Carl gave him one last nod then turned back to his station. “Yeah, if either of us could retire at our age, we’d have done it by now, right? Have a good time, man!”
Grant started out, taking one last look back before he headed out to the elevator.
12
No one approached Grant in the airport as he made his way to the garage. Down in the belly of the underground garage, he watched every shadow and listened attentively for footsteps coming from behind in the darkness but no one materialized.
All day, his mind had been replaying one of the last things Rudy had said to him: “You’ve got twenty-four hours, Frederickson. Choose how you want to spend it.”
He could have spent the day somewhere other than work, but oddly enough, he had st
ill felt a duty to his co-workers and to all the anonymous passengers on all those planes that depended on people like him.
Grant found his Toyota parked in the usual spot, tail-end first in the far right hand row. He opened the unlocked door and cranked his engine.
The knock on his window brought him to attention.
In that split second, he thought: If this is it, I’m ready to go and I’m going to meet this thing head-on.
Slowly, he turned to look his destiny in the eye.
The girl stood at his passenger side window with a wide-eyed panicky look on her face. After a moment, she produced a hundred dollar bill and pressed it wordlessly against the window with an open palm.
“Maddy,” he recalled in a murmur.
Grant instantly recognized her from the coffee shop even before she proceeded to press her nametag next to the hundred he had given her.
He had completely forgotten that he had given her the last of his cash. At the coffee shop after he had done the thing, he had felt instantly free and unburdened, almost as if he had removed the last of the piece of ballast that had kept him from floating away.

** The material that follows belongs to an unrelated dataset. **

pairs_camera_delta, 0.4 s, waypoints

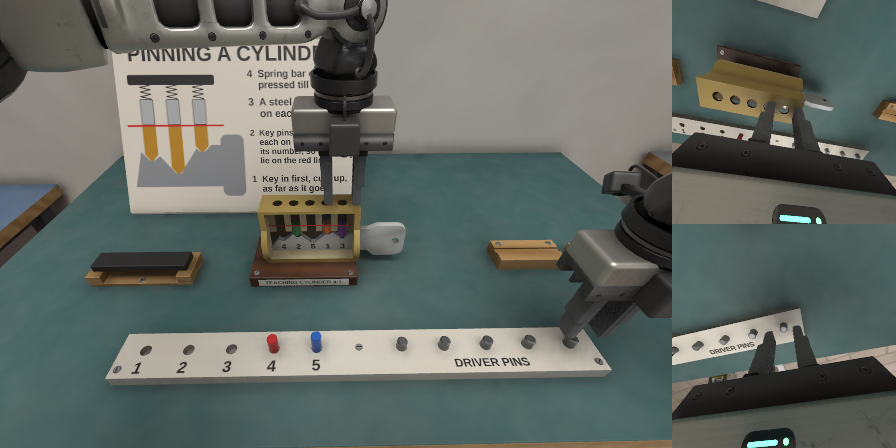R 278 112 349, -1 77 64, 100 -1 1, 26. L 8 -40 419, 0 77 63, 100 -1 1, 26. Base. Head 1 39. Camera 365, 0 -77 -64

In an odd way, seeing his money again brought back the heaviness of reality. Life and its responsibilities seemed to settle back onto his shoulders like a backpack, and he felt a sudden urge to shake this person off and continue to look for the man who had made a date to kill him.

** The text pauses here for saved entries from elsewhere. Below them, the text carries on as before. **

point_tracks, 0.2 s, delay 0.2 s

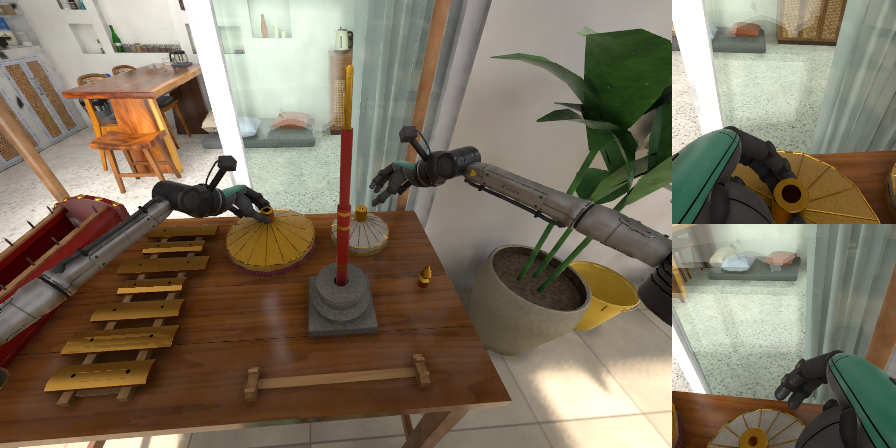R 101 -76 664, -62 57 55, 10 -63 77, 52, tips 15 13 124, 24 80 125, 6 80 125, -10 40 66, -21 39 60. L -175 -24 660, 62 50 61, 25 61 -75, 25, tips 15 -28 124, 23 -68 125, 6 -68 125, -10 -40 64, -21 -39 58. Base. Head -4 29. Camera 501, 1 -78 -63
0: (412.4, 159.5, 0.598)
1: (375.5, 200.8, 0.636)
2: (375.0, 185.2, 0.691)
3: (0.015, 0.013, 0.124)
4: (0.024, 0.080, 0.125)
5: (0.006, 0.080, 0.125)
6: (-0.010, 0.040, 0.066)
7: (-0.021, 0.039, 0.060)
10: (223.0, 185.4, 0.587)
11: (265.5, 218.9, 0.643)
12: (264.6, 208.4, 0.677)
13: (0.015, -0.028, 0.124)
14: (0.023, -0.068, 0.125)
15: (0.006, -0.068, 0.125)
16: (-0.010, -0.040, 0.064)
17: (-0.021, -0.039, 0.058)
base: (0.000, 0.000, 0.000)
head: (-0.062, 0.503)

After a few moments of consideration, Grant leaned over and cranked the window down by hand.
“Hi,” she said, apologetically. “I saw you get off the elevator and… I’m having a little trouble and I need a huge favor.”
Just behind her a black Mercedes slid into view and stopped. The driver watched from the darkness of the cab.
Maddy looked behind her and quickly shuffled into the car seat before Grant had responded. “Please, I’m being followed.”
The cab light in the Mercedes lit up. Sitting in the driver’s seat, Rudy nodded across at Grant.
“It’s not you that’s in danger,” Grant told her.